Os livros da Selva de Kipling são um espaço textual único no qual mundos e discursos conflitantes
coexistem: Índia e Grã-Bretanha, homem e natureza, a origem primordial da humanidade e nossa
modernidade, a selva dos sonhos de uma criança e o mundo adulto do trabalho, a adoração sincera do
Oriente e o racismo crasso, entre outras coisas. Mowgli habita a interseção entre eles e é
caracteristicamente marcado pela dualidade: através da figura do menino lobo, Kipling inventa um novo
mito do homem moderno. Além disso, Kipling reconhece os mundos dos animais, tanto o real quanto o
imaginário, como uma parte integral do Império com a qual formamos laços íntimos. No fim, os livros
são um registro precioso dos relacionamentos entre humanos e animais que existiam no Raj britânico no
fim do século XIX. Quando Kipling estava fazendo as notas da Sussex Edition de Os livros da Selva,
publicada postumamente em 1937, algumas das descrições já haviam ficado ultrapassadas.
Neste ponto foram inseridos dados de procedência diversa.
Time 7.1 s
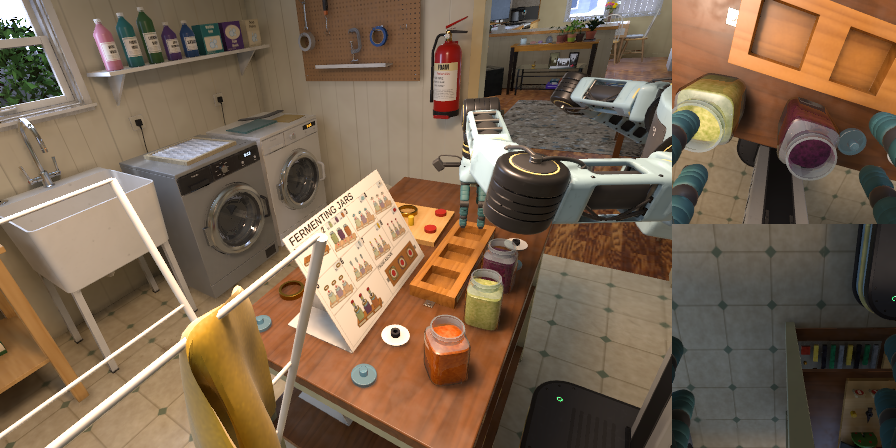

Sua nota para
“os bois e elefantes das baterias de canhões Armstrong de vinte quilos” nos informa que eles “não são
necessários agora que virou moda usar máquinas para puxar a artilharia, e essas baterias foram abolidas
há muito tempo”. 63 Esses animais que Kipling havia conhecido na Índia tinham desaparecido àquela
altura, passando a pertencer ao passado e à imaginação.